BOLT English Treebank - Discussion Forum ECTB 
CatalogID: LDC2020T09
Release date: May 15, 2020
Linguistic Data Consortium
Authors: Ann Bies, Justin Mott, Colin Warner, Seth Kulick

1. Introduction

This release of English Treebank consists of 147,432 tokens/words
(145,221 tokens after translation alternates are removed) in 148 files
of discussion forum text from various sources translated from Chinese
to English and annotated for part-of-speech and syntactic structure.

This data was previously released as subcorpora in earlier versions to the
BOLT community; this publication consolidates the Phase 1 English Treebank
Discussion Forum ECTB data. The corpora that were released to the BOLT
community previously had the catalog numbers LDC2013E50
(DF Part 6 V1.1 ECTB) and LDC2013E76 (DF Part 7 v 1.0 ECTB).

This material is based upon work supported by the Defense Advanced
Research Projects Agency (DARPA) under Contract No.
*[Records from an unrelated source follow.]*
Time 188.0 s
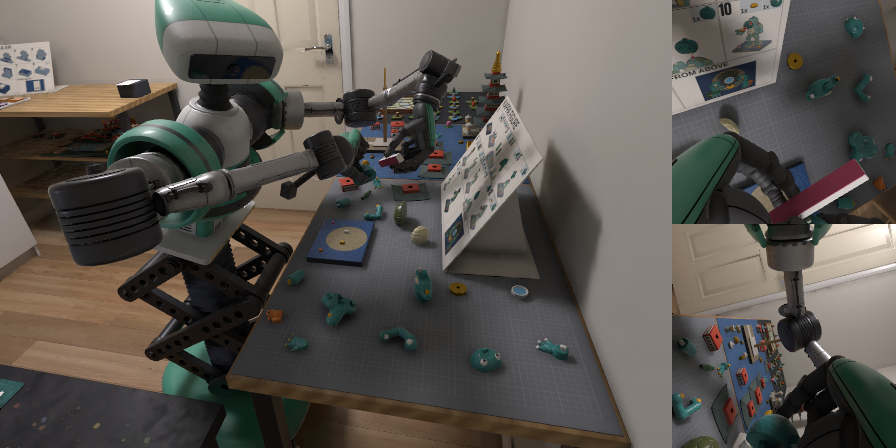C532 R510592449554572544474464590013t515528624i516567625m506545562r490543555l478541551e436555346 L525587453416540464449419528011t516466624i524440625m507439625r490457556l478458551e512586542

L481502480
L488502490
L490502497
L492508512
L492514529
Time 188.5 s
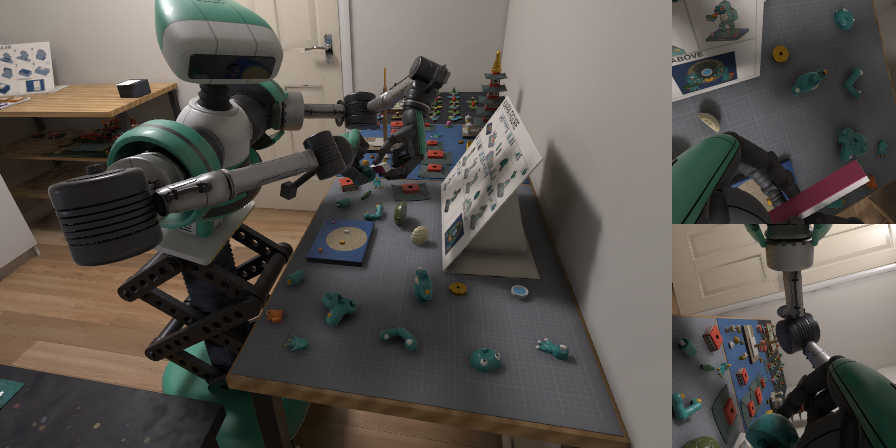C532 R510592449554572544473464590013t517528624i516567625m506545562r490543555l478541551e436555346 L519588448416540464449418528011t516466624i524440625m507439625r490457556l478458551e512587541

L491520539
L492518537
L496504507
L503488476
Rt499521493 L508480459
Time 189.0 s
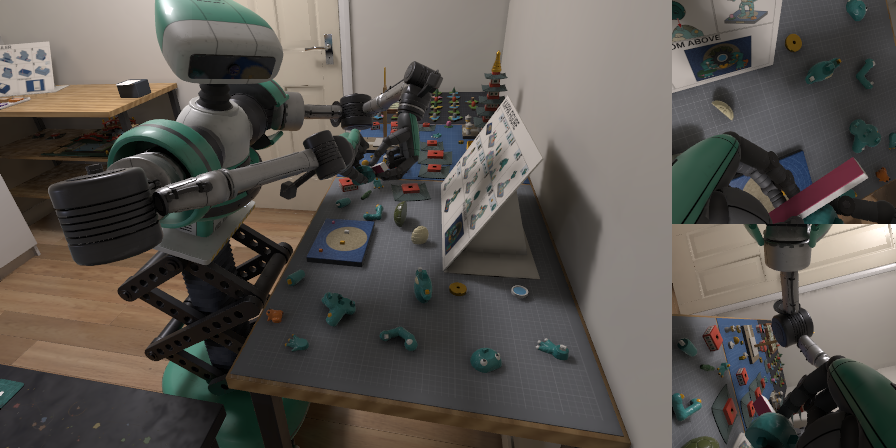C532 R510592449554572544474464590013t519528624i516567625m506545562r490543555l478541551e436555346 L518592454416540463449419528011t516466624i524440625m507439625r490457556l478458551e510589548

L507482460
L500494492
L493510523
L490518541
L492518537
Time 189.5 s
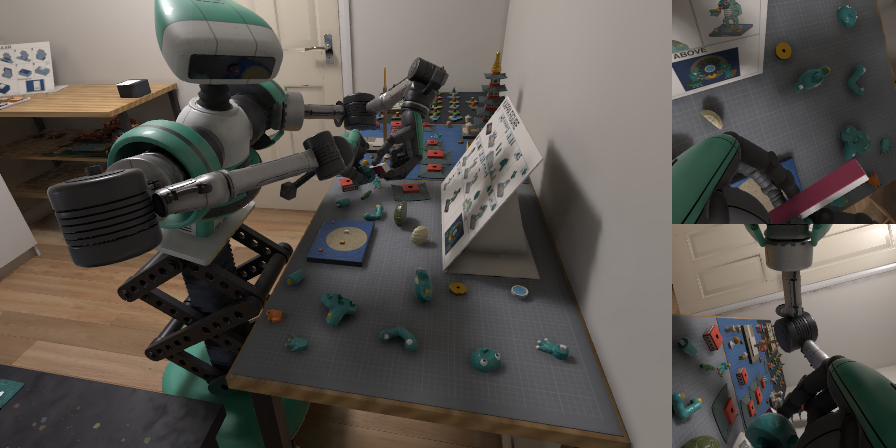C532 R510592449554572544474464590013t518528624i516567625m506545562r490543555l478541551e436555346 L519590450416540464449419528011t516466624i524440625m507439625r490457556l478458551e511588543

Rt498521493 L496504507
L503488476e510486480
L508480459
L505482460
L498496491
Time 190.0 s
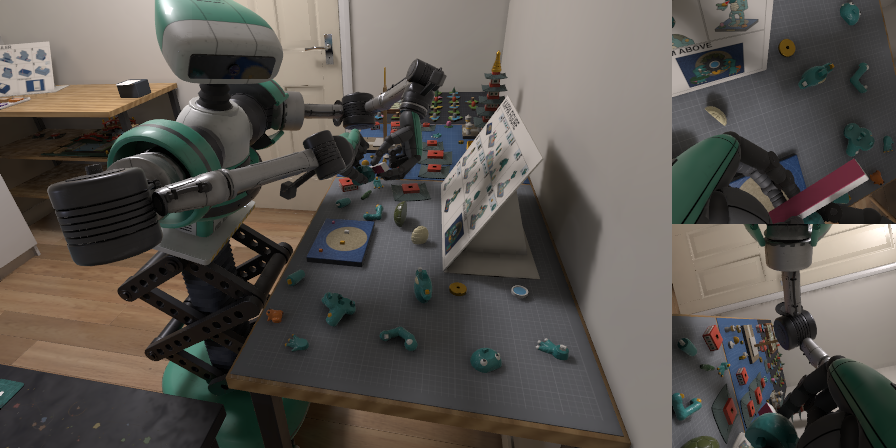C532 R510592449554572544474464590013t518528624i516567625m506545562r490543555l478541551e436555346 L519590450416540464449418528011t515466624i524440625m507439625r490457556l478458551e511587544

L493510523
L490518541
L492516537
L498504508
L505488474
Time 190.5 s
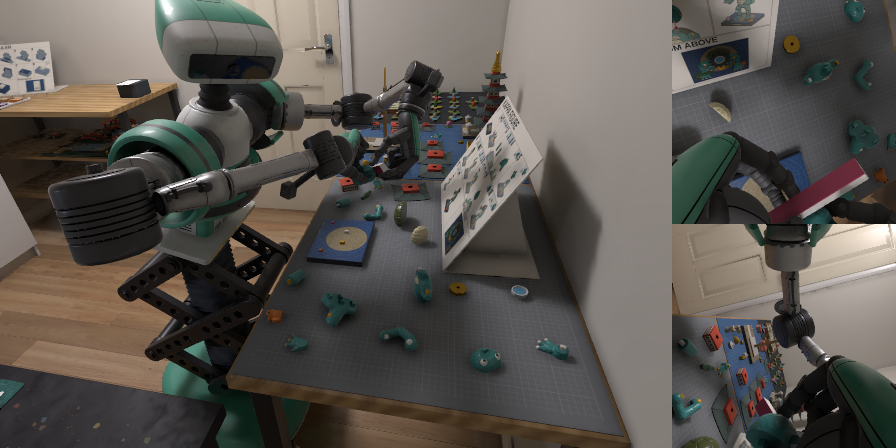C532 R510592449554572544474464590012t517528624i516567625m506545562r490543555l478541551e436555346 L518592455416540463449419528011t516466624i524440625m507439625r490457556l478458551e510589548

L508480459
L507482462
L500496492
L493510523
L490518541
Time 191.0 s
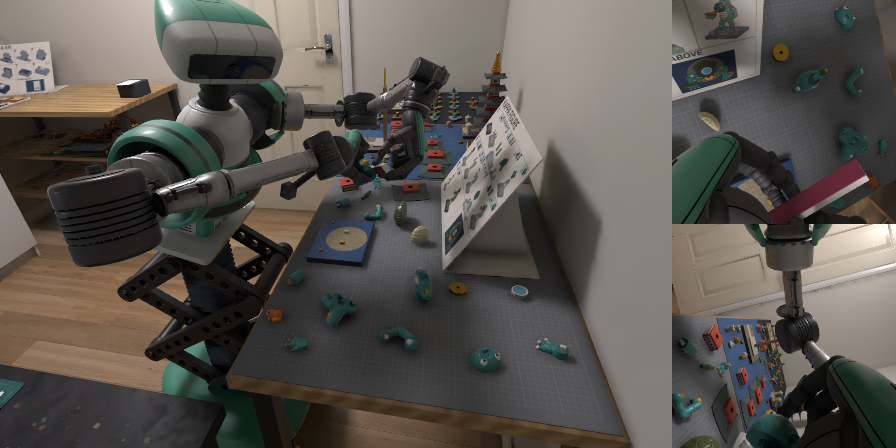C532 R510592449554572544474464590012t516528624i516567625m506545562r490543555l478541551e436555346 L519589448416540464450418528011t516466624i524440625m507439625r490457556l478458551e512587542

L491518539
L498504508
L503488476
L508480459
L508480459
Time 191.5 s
HR0011-11-C-0145.
The content does not necessarily reflect the position or the policy of
the Government, and no official endorsement should be inferred.

2. Annotation

2.1 Tasks and Guidelines

The guidelines followed for both part-of-speech and treebank
annotation are essentially Penn Treebank II style, with the changes to
those guidelines that were developed under the GALE (Global Autonomous
Language Exploitation) program, primarily in the tokenization of
hyphenated words, part-of-speech and tree changes necessitated
by those tokenization changes, and updates to the syntactic annotation
to comply with the most updated annotation guidelines
(including the "Treebank-PropBank merge" or "Treebank IIa"
and "treebank c" changes).  The original Penn Treebank II guidelines can
be found at https://repository.upenn.edu/cis_reports/1021/
Addenda detailing the more recent changes can be found at
docs/etb-supplementary-guidelines-2009-addendum.pdf and
docs/etb-webtext-guidelines.pdf.

All co-reference indices are shown on the syntactic node label,
including reference indices on the node labels for the empty
categories (as in all LDC English and Arabic Treebank releases).
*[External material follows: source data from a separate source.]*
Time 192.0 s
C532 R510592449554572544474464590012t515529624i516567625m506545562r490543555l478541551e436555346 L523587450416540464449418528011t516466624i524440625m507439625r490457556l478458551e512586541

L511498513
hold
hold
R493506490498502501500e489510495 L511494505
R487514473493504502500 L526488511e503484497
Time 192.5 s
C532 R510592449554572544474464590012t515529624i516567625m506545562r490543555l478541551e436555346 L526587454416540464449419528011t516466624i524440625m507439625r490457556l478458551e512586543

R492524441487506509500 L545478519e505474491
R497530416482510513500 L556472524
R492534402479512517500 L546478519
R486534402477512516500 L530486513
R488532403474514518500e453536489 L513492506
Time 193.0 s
For the English translated from Chinese data in this release, the
translation data text may also include both literal and fluent English
translation alternates for certain idiomatic Chinese phrases.
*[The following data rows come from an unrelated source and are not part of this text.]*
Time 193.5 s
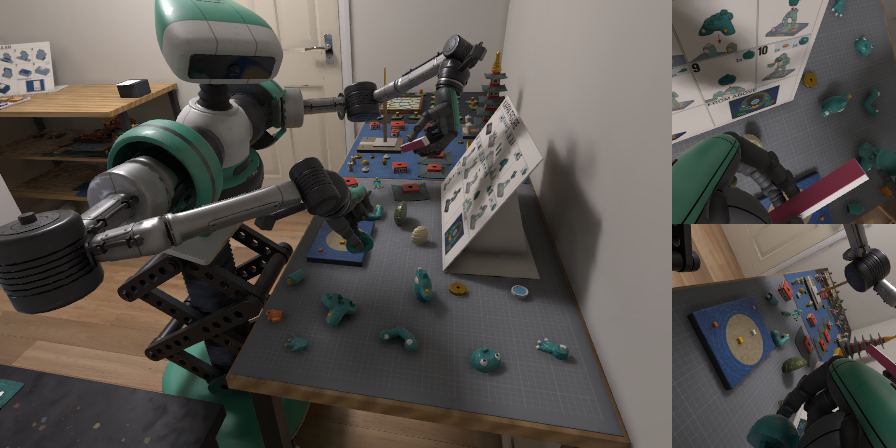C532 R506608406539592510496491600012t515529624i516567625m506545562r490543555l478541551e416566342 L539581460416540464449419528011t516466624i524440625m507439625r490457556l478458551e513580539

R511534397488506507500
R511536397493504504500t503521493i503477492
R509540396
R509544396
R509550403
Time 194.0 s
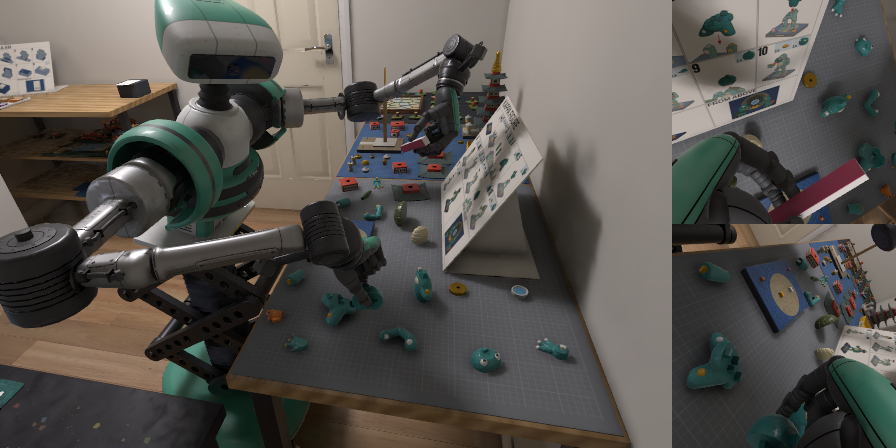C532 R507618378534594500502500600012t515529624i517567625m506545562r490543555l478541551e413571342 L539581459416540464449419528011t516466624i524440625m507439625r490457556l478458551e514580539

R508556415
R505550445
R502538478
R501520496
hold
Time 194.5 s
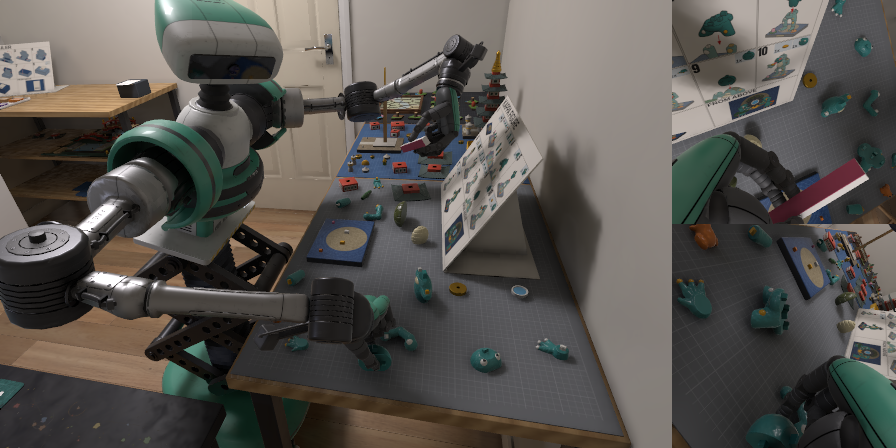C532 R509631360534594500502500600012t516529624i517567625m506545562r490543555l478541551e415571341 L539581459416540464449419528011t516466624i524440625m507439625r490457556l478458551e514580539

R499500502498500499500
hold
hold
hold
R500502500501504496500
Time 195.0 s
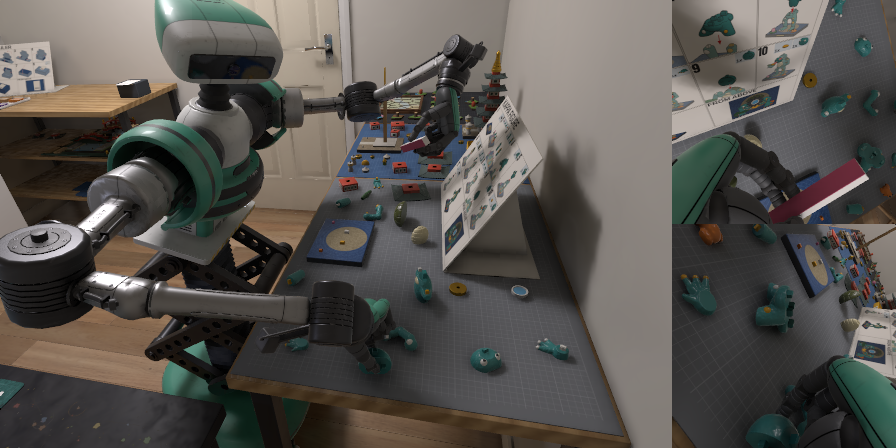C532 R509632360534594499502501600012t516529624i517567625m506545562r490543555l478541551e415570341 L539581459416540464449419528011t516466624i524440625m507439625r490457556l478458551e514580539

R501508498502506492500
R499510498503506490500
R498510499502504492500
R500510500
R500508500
We are providing in this release a version of the annotated trees that has
had the literal translation alternates and the associated metadata removed
from the trees.  These trees can be found in the following directory in this
release:
/data/translation-alternates-removed/penntree/

The usual file types for an LDC English Treebank release with the
translation alternates included in the source and the trees can be
found in this directory in this release:
/data/translation-alternates-included/

We developed the following guidelines for annotating the
translation alternates:

1. Both literal and fluent translation alternates are annotated for
word-level tokenization and part-of-speech.  Metadata punctuation
tokens delimiting the alternate translations also receive the usual
POS tags for these punctuation marks: 
(-LRB- [), (-RRB- ]), and (SYM |).

2. Only the fluent translation alternates are annotated as part of the
syntactic structure of the tree.  

The syntactic node "META" is used for the open square bracket metadata
preceding the fluent translation alternate, and also for the full
extent of the literal translation alternate, including the pipe
preceding it and the close square bracket following it.  Syntactic
structure is not annotated inside the META node.

For example:

/data/translation-alternates-included/penntree/bolt-cmn-DF-196-185661-3108009.eng.xml.tree:
( (PP (IN Unlike) (NP (NP (DT those) (NNS pigs) (, ,) (NNS sheep) (, ,) (CONJP (RB as) (RB well) (IN as)) (NNS dogs)) (, ,) (SBAR (WHNP-9 (WDT which)) (S (NP-SBJ-9 (-NONE- *T*)) (VP (VBP are) (VP (META (-LRB- [)) (VBN killed) (NP-9 (-NONE- *)) (ADVP-MNR (RB shortly) (META (SYM |) (JJ white) (NN knife) (RB in) (CC and) (JJ red) (NN knife) (RB out) (-RRB- ])) (, ,) (RB simply) (CC and) (RB directly))))))) (. .)) )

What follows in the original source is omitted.